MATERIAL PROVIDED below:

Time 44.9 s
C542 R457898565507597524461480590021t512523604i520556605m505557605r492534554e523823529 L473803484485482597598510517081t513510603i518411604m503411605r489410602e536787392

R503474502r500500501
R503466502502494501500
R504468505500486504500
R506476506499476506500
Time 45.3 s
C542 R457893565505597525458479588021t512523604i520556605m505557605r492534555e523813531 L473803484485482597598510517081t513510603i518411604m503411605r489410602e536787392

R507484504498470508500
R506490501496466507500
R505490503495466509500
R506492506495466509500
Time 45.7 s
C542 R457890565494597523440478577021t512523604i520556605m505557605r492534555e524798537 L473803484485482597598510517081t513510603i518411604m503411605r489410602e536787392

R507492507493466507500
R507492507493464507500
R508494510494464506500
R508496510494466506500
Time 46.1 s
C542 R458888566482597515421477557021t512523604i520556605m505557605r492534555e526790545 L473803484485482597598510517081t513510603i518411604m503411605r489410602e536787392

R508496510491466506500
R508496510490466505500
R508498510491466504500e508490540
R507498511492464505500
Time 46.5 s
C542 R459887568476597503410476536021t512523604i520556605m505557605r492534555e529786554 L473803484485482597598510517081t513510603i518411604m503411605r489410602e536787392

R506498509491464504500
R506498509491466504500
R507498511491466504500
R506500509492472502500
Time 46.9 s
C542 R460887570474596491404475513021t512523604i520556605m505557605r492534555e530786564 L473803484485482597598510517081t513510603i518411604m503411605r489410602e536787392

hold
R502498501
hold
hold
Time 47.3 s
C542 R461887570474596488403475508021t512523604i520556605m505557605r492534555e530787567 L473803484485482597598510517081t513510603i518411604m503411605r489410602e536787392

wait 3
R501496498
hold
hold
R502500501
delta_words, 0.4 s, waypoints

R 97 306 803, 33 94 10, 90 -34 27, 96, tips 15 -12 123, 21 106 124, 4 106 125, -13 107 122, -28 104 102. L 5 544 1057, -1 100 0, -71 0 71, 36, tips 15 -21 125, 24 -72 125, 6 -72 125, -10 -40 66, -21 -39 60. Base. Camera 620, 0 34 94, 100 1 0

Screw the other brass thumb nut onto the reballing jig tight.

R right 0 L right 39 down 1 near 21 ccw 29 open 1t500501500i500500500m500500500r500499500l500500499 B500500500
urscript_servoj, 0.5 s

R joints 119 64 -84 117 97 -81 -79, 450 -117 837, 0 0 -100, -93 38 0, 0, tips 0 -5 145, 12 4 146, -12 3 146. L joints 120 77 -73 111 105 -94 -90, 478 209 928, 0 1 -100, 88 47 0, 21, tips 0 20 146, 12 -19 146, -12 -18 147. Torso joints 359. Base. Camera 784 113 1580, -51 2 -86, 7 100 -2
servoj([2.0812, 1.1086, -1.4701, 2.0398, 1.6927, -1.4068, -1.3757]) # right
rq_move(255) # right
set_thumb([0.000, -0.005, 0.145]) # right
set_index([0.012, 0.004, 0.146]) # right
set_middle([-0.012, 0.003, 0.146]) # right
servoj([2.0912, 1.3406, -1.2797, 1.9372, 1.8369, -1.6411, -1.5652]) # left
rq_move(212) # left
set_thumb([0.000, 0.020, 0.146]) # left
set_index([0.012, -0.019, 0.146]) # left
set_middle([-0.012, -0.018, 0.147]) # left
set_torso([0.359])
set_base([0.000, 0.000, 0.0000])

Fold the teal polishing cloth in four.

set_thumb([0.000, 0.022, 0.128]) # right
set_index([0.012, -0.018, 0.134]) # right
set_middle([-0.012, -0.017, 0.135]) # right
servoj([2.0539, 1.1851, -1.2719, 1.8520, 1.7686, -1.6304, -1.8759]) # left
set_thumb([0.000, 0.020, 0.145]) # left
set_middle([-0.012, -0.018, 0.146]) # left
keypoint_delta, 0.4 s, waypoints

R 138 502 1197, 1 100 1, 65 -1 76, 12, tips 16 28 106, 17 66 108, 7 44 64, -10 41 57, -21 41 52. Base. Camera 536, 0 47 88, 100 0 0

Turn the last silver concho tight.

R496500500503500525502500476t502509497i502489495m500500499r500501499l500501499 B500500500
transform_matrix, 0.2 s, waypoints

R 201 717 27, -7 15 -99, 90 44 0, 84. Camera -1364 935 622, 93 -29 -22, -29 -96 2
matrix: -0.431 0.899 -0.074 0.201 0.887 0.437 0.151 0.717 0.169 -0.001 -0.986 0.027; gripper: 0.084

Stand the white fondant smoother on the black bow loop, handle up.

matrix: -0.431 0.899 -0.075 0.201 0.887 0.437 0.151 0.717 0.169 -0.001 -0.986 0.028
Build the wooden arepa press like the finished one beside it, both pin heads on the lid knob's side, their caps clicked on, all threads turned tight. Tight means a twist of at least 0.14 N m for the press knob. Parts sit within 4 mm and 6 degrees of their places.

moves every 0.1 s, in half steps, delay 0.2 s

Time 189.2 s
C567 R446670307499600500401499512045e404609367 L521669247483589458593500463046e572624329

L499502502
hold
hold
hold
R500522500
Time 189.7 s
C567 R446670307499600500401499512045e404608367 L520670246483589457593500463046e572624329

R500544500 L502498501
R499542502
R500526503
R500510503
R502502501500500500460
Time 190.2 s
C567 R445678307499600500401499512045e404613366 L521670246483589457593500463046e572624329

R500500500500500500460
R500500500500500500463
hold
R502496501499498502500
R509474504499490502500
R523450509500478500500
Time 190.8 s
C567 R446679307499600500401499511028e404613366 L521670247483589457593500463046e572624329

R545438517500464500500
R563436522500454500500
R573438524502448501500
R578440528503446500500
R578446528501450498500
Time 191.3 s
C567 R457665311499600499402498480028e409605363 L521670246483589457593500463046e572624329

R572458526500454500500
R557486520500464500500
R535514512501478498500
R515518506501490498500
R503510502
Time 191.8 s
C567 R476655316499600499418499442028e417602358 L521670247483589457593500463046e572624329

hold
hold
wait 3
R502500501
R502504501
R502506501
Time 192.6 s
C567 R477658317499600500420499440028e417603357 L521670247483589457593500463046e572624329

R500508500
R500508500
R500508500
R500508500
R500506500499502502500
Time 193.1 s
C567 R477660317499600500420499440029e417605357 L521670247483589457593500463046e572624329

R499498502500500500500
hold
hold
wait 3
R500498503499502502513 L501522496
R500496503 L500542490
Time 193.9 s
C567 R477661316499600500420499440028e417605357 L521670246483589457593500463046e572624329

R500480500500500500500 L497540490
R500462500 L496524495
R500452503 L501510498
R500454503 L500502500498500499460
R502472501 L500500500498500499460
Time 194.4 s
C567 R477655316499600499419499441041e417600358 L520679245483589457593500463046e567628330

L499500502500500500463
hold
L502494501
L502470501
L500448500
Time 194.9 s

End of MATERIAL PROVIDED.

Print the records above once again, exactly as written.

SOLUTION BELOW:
Time 44.9 s
C542 R457898565507597524461480590021t512523604i520556605m505557605r492534554e523823529 L473803484485482597598510517081t513510603i518411604m503411605r489410602e536787392

R503474502r500500501
R503466502502494501500
R504468505500486504500
R506476506499476506500
Time 45.3 s
C542 R457893565505597525458479588021t512523604i520556605m505557605r492534555e523813531 L473803484485482597598510517081t513510603i518411604m503411605r489410602e536787392

R507484504498470508500
R506490501496466507500
R505490503495466509500
R506492506495466509500
Time 45.7 s
C542 R457890565494597523440478577021t512523604i520556605m505557605r492534555e524798537 L473803484485482597598510517081t513510603i518411604m503411605r489410602e536787392

R507492507493466507500
R507492507493464507500
R508494510494464506500
R508496510494466506500
Time 46.1 s
C542 R458888566482597515421477557021t512523604i520556605m505557605r492534555e526790545 L473803484485482597598510517081t513510603i518411604m503411605r489410602e536787392

R508496510491466506500
R508496510490466505500
R508498510491466504500e508490540
R507498511492464505500
Time 46.5 s
C542 R459887568476597503410476536021t512523604i520556605m505557605r492534555e529786554 L473803484485482597598510517081t513510603i518411604m503411605r489410602e536787392

R506498509491464504500
R506498509491466504500
R507498511491466504500
R506500509492472502500
Time 46.9 s
C542 R460887570474596491404475513021t512523604i520556605m505557605r492534555e530786564 L473803484485482597598510517081t513510603i518411604m503411605r489410602e536787392

hold
R502498501
hold
hold
Time 47.3 s
C542 R461887570474596488403475508021t512523604i520556605m505557605r492534555e530787567 L473803484485482597598510517081t513510603i518411604m503411605r489410602e536787392

wait 3
R501496498
hold
hold
R502500501
delta_words, 0.4 s, waypoints

R 97 306 803, 33 94 10, 90 -34 27, 96, tips 15 -12 123, 21 106 124, 4 106 125, -13 107 122, -28 104 102. L 5 544 1057, -1 100 0, -71 0 71, 36, tips 15 -21 125, 24 -72 125, 6 -72 125, -10 -40 66, -21 -39 60. Base. Camera 620, 0 34 94, 100 1 0

Screw the other brass thumb nut onto the reballing jig tight.

R right 0 L right 39 down 1 near 21 ccw 29 open 1t500501500i500500500m500500500r500499500l500500499 B500500500
urscript_servoj, 0.5 s

R joints 119 64 -84 117 97 -81 -79, 450 -117 837, 0 0 -100, -93 38 0, 0, tips 0 -5 145, 12 4 146, -12 3 146. L joints 120 77 -73 111 105 -94 -90, 478 209 928, 0 1 -100, 88 47 0, 21, tips 0 20 146, 12 -19 146, -12 -18 147. Torso joints 359. Base. Camera 784 113 1580, -51 2 -86, 7 100 -2
servoj([2.0812, 1.1086, -1.4701, 2.0398, 1.6927, -1.4068, -1.3757]) # right
rq_move(255) # right
set_thumb([0.000, -0.005, 0.145]) # right
set_index([0.012, 0.004, 0.146]) # right
set_middle([-0.012, 0.003, 0.146]) # right
servoj([2.0912, 1.3406, -1.2797, 1.9372, 1.8369, -1.6411, -1.5652]) # left
rq_move(212) # left
set_thumb([0.000, 0.020, 0.146]) # left
set_index([0.012, -0.019, 0.146]) # left
set_middle([-0.012, -0.018, 0.147]) # left
set_torso([0.359])
set_base([0.000, 0.000, 0.0000])

Fold the teal polishing cloth in four.

set_thumb([0.000, 0.022, 0.128]) # right
set_index([0.012, -0.018, 0.134]) # right
set_middle([-0.012, -0.017, 0.135]) # right
servoj([2.0539, 1.1851, -1.2719, 1.8520, 1.7686, -1.6304, -1.8759]) # left
set_thumb([0.000, 0.020, 0.145]) # left
set_middle([-0.012, -0.018, 0.146]) # left
keypoint_delta, 0.4 s, waypoints

R 138 502 1197, 1 100 1, 65 -1 76, 12, tips 16 28 106, 17 66 108, 7 44 64, -10 41 57, -21 41 52. Base. Camera 536, 0 47 88, 100 0 0

Turn the last silver concho tight.

R496500500503500525502500476t502509497i502489495m500500499r500501499l500501499 B500500500
transform_matrix, 0.2 s, waypoints

R 201 717 27, -7 15 -99, 90 44 0, 84. Camera -1364 935 622, 93 -29 -22, -29 -96 2
matrix: -0.431 0.899 -0.074 0.201 0.887 0.437 0.151 0.717 0.169 -0.001 -0.986 0.027; gripper: 0.084

Stand the white fondant smoother on the black bow loop, handle up.

matrix: -0.431 0.899 -0.075 0.201 0.887 0.437 0.151 0.717 0.169 -0.001 -0.986 0.028
Build the wooden arepa press like the finished one beside it, both pin heads on the lid knob's side, their caps clicked on, all threads turned tight. Tight means a twist of at least 0.14 N m for the press knob. Parts sit within 4 mm and 6 degrees of their places.

moves every 0.1 s, in half steps, delay 0.2 s

Time 189.2 s
C567 R446670307499600500401499512045e404609367 L521669247483589458593500463046e572624329

L499502502
hold
hold
hold
R500522500
Time 189.7 s
C567 R446670307499600500401499512045e404608367 L520670246483589457593500463046e572624329

R500544500 L502498501
R499542502
R500526503
R500510503
R502502501500500500460
Time 190.2 s
C567 R445678307499600500401499512045e404613366 L521670246483589457593500463046e572624329

R500500500500500500460
R500500500500500500463
hold
R502496501499498502500
R509474504499490502500
R523450509500478500500
Time 190.8 s
C567 R446679307499600500401499511028e404613366 L521670247483589457593500463046e572624329

R545438517500464500500
R563436522500454500500
R573438524502448501500
R578440528503446500500
R578446528501450498500
Time 191.3 s
C567 R457665311499600499402498480028e409605363 L521670246483589457593500463046e572624329

R572458526500454500500
R557486520500464500500
R535514512501478498500
R515518506501490498500
R503510502
Time 191.8 s
C567 R476655316499600499418499442028e417602358 L521670247483589457593500463046e572624329

hold
hold
wait 3
R502500501
R502504501
R502506501
Time 192.6 s
C567 R477658317499600500420499440028e417603357 L521670247483589457593500463046e572624329

R500508500
R500508500
R500508500
R500508500
R500506500499502502500
Time 193.1 s
C567 R477660317499600500420499440029e417605357 L521670247483589457593500463046e572624329

R499498502500500500500
hold
hold
wait 3
R500498503499502502513 L501522496
R500496503 L500542490
Time 193.9 s
C567 R477661316499600500420499440028e417605357 L521670246483589457593500463046e572624329

R500480500500500500500 L497540490
R500462500 L496524495
R500452503 L501510498
R500454503 L500502500498500499460
R502472501 L500500500498500499460
Time 194.4 s
C567 R477655316499600499419499441041e417600358 L520679245483589457593500463046e567628330

L499500502500500500463
hold
L502494501
L502470501
L500448500
Time 194.9 s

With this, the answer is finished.